Churches decide they don’t want to get into “culture war” topics, so transgenderism isn’t really something the members need to hear. And in some cases when they do, it’s about how we should “love and not judge.” Then the world comes along and tells them the only way to love your neighbor is to affirm trans identities and use people’s chosen pronouns.
Churches decide they don’t want to get into politics, because we should just “preach the Gospel.” Then someone comes along and tells them the only way to love your neighbor is to vote for socialist policies, women’s “right to choose,” and the LGBT agenda.
Churches decide that racial matters are too divisive. Then someone comes along and tells them all white people are inherently racist and need to “do the work” of becoming less white and less racist, and the way to love your “neighbors of color” is self-loathing and constant apologies. At the same time, they teach minorities to be skeptical of white Christians and identify first with race rather than faith.
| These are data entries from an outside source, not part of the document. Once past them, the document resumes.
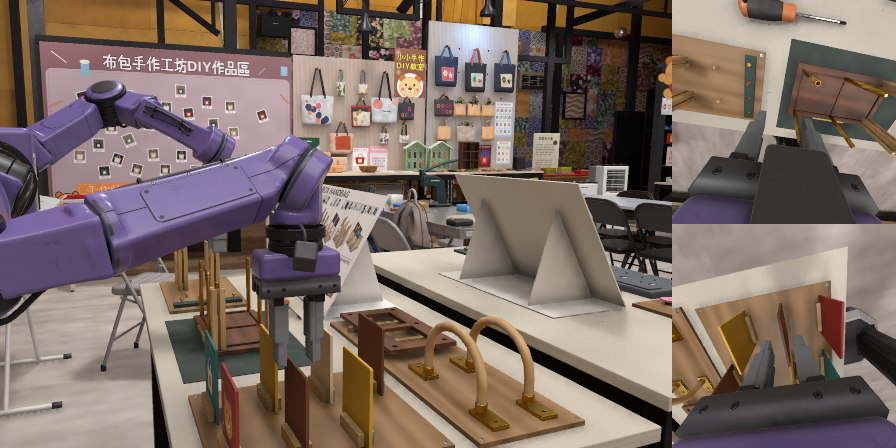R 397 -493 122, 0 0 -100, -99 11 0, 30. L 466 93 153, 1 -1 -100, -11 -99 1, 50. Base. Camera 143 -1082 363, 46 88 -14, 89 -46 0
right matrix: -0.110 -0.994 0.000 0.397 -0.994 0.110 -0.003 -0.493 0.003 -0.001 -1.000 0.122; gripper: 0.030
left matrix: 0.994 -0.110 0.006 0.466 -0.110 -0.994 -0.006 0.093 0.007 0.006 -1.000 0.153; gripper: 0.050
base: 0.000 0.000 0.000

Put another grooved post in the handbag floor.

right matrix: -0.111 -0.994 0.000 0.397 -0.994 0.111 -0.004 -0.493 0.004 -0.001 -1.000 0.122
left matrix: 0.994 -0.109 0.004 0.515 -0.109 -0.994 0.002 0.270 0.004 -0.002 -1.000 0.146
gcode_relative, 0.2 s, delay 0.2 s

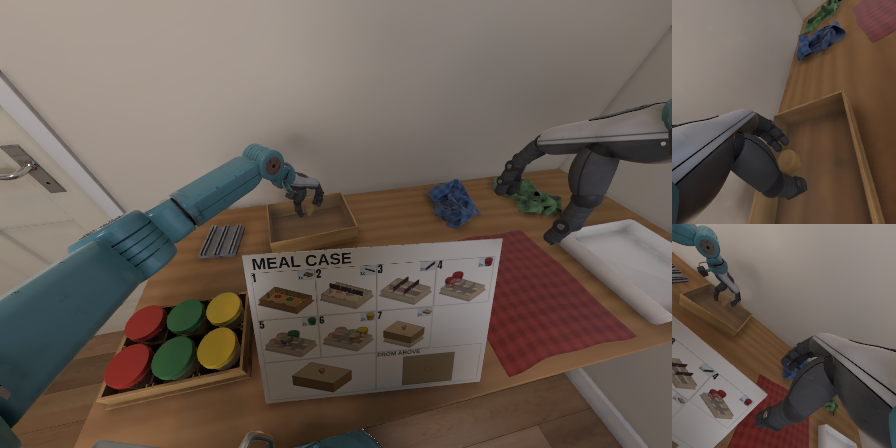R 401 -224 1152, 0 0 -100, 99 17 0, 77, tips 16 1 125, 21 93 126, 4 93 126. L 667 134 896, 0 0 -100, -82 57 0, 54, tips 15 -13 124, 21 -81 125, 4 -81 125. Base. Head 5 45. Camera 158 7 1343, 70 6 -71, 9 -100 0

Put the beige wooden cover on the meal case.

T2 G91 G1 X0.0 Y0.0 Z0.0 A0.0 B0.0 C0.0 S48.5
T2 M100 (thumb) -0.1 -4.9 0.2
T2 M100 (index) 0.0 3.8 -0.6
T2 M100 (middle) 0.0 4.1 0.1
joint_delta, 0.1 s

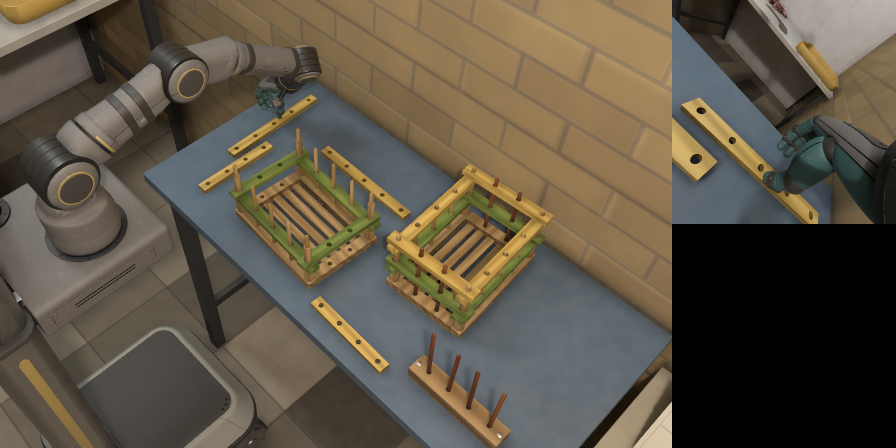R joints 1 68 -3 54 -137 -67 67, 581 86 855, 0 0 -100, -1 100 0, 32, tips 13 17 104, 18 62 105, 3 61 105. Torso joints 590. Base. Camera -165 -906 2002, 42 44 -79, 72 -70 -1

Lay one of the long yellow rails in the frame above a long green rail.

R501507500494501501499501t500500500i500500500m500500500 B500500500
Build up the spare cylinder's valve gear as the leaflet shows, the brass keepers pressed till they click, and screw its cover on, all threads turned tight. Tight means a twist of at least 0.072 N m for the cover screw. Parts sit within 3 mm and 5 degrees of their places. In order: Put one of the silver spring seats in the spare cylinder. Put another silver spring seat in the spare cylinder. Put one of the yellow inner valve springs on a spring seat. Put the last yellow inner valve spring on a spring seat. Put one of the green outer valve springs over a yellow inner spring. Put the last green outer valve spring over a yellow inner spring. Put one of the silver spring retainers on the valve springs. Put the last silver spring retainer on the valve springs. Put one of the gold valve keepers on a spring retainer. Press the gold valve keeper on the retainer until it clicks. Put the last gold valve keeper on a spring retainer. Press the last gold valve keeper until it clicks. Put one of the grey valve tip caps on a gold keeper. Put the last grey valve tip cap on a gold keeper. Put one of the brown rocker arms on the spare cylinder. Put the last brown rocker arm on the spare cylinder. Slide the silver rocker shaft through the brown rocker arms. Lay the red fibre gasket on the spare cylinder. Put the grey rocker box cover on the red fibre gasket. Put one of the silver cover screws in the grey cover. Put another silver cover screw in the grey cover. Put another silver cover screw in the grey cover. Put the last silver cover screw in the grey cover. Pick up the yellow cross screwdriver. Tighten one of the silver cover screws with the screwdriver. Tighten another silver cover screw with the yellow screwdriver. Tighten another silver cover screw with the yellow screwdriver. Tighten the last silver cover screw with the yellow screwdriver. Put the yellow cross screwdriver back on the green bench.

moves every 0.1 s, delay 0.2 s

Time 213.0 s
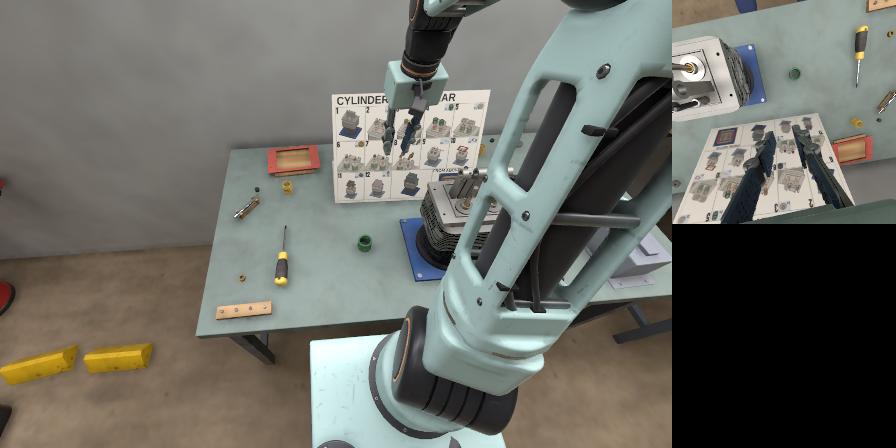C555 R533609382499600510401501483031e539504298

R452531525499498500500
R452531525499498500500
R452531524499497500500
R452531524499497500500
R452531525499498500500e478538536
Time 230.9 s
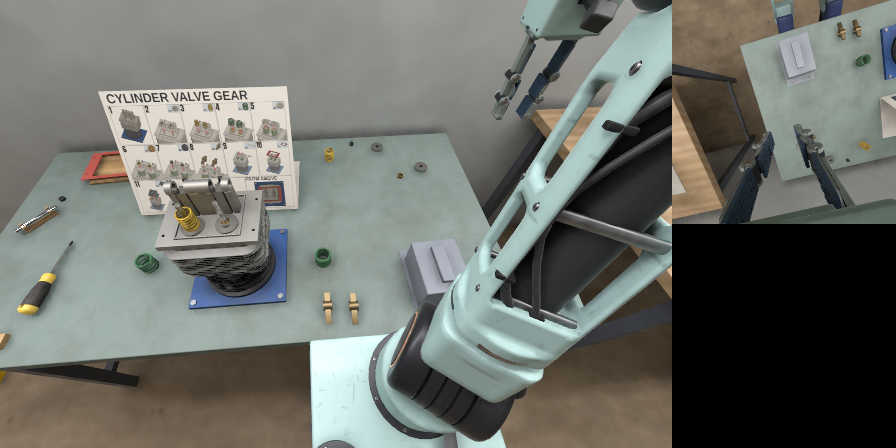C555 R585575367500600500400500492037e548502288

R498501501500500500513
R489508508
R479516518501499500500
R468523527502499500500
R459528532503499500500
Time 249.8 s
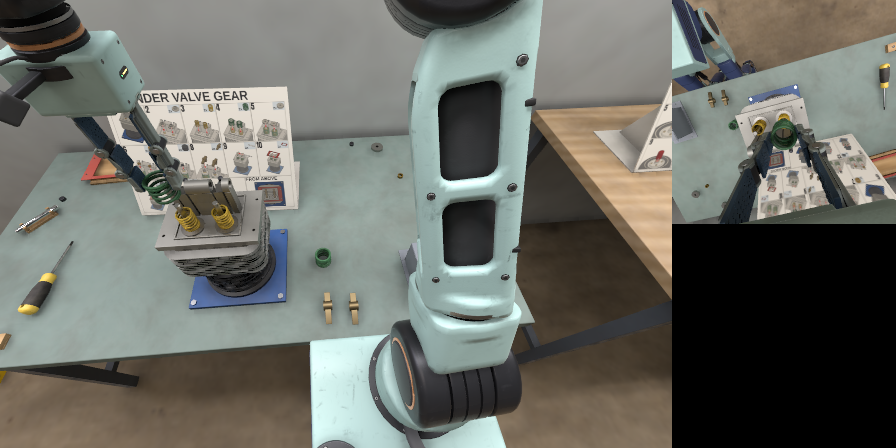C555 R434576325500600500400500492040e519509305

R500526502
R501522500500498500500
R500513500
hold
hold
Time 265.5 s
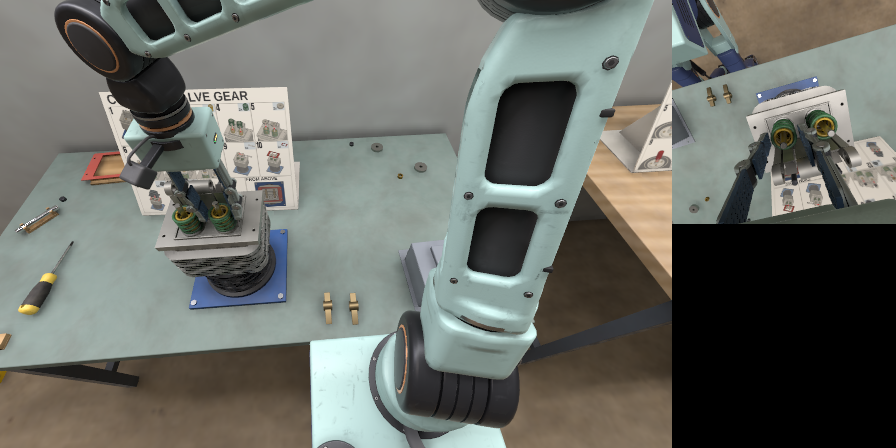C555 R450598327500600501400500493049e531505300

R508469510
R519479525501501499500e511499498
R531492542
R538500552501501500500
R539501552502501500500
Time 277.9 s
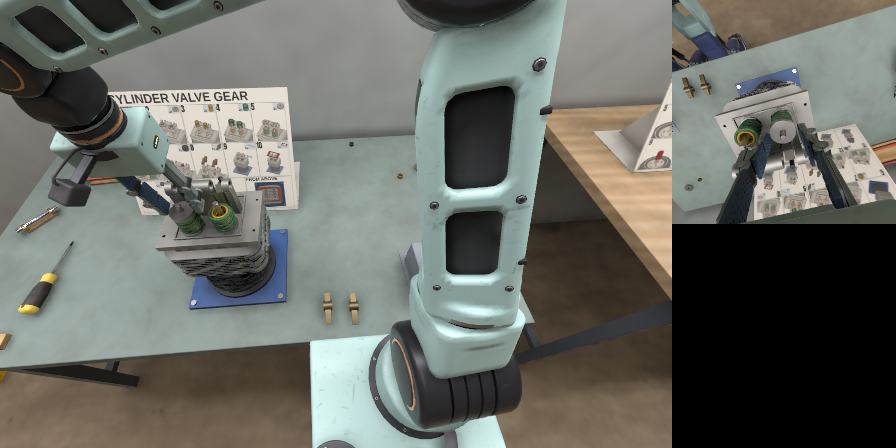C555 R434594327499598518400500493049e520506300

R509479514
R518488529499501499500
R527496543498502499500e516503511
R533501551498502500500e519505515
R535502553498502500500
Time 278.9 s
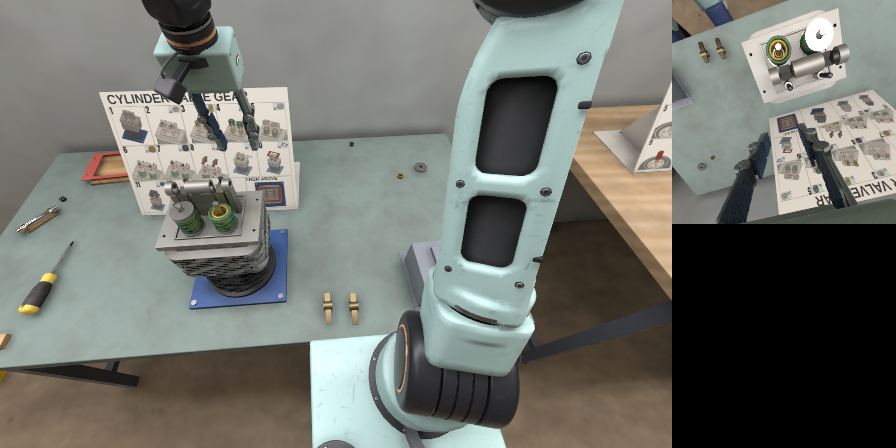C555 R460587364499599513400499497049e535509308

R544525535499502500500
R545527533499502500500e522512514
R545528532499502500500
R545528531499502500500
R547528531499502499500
The wolves complained that the fences were too high, and – not wanting to upset anybody, of course – we accommodated them. Now our sheep are being torn to shreds by a world filled with ideologue wolves.
The lowest-common-denominator faith that has risen up in Christianity in recent decades left us totally defenseless against these Godless ideas. The only answer is to start rebuilding the fences the Bible gave us.
Start teaching the truth as God presented it – ALL of it. Jesus is Lord, and He has demanded obedience in these areas. Telling Christians they are free to do what they want with nearly every aspect of life tells them Jesus is only Lord of the church building.
When Paul warned the Ephesian elders about the wolves who would come in, His solution was exactly this: “For I have not shunned to declare to you the whole counsel of God… Therefore watch, and remember that for three years I did not cease to warn everyone night and day with tears” (Acts 20:27, 31 NKJV).
When we start taking these stands, we should expect them to be unpopular – both inside the church and out. But those who are listening for the Shepherd’s voice will know it. The call to greater holiness will be attractive to those who are asking, seeking, and knocking. It will be off-putting to those who, like the Rich Young Ruler, want eternal life without the cross.
It’s time we start being ok with that. And it’s time we start rebuilding God’s fences and protecting the sheep.